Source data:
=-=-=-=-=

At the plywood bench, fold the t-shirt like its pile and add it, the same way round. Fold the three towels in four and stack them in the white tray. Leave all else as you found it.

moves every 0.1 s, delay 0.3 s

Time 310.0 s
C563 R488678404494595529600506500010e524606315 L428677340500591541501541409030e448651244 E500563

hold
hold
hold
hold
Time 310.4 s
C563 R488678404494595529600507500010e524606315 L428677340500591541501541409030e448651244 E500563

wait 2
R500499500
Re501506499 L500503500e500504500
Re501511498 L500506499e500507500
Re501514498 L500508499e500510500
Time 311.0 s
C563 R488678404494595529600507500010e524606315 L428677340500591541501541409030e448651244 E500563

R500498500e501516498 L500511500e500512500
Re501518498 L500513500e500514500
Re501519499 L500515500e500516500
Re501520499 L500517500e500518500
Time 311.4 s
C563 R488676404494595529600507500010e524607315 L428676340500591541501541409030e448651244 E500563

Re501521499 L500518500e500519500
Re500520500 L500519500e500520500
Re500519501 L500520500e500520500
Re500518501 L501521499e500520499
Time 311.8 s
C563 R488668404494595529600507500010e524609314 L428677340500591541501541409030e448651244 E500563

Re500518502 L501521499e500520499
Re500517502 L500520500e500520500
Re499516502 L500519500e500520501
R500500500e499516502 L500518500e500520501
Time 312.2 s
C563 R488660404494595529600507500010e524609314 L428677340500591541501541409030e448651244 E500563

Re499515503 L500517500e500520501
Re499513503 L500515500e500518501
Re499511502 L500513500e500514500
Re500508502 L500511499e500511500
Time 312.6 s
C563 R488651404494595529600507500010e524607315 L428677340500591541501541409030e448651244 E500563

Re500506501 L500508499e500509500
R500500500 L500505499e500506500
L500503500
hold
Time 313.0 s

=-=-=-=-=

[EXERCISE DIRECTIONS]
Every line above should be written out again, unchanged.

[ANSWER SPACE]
At the plywood bench, fold the t-shirt like its pile and add it, the same way round. Fold the three towels in four and stack them in the white tray. Leave all else as you found it.

moves every 0.1 s, delay 0.3 s

Time 310.0 s
C563 R488678404494595529600506500010e524606315 L428677340500591541501541409030e448651244 E500563

hold
hold
hold
hold
Time 310.4 s
C563 R488678404494595529600507500010e524606315 L428677340500591541501541409030e448651244 E500563

wait 2
R500499500
Re501506499 L500503500e500504500
Re501511498 L500506499e500507500
Re501514498 L500508499e500510500
Time 311.0 s
C563 R488678404494595529600507500010e524606315 L428677340500591541501541409030e448651244 E500563

R500498500e501516498 L500511500e500512500
Re501518498 L500513500e500514500
Re501519499 L500515500e500516500
Re501520499 L500517500e500518500
Time 311.4 s
C563 R488676404494595529600507500010e524607315 L428676340500591541501541409030e448651244 E500563

Re501521499 L500518500e500519500
Re500520500 L500519500e500520500
Re500519501 L500520500e500520500
Re500518501 L501521499e500520499
Time 311.8 s
C563 R488668404494595529600507500010e524609314 L428677340500591541501541409030e448651244 E500563

Re500518502 L501521499e500520499
Re500517502 L500520500e500520500
Re499516502 L500519500e500520501
R500500500e499516502 L500518500e500520501
Time 312.2 s
C563 R488660404494595529600507500010e524609314 L428677340500591541501541409030e448651244 E500563

Re499515503 L500517500e500520501
Re499513503 L500515500e500518501
Re499511502 L500513500e500514500
Re500508502 L500511499e500511500
Time 312.6 s
C563 R488651404494595529600507500010e524607315 L428677340500591541501541409030e448651244 E500563

Re500506501 L500508499e500509500
R500500500 L500505499e500506500
L500503500
hold
Time 313.0 s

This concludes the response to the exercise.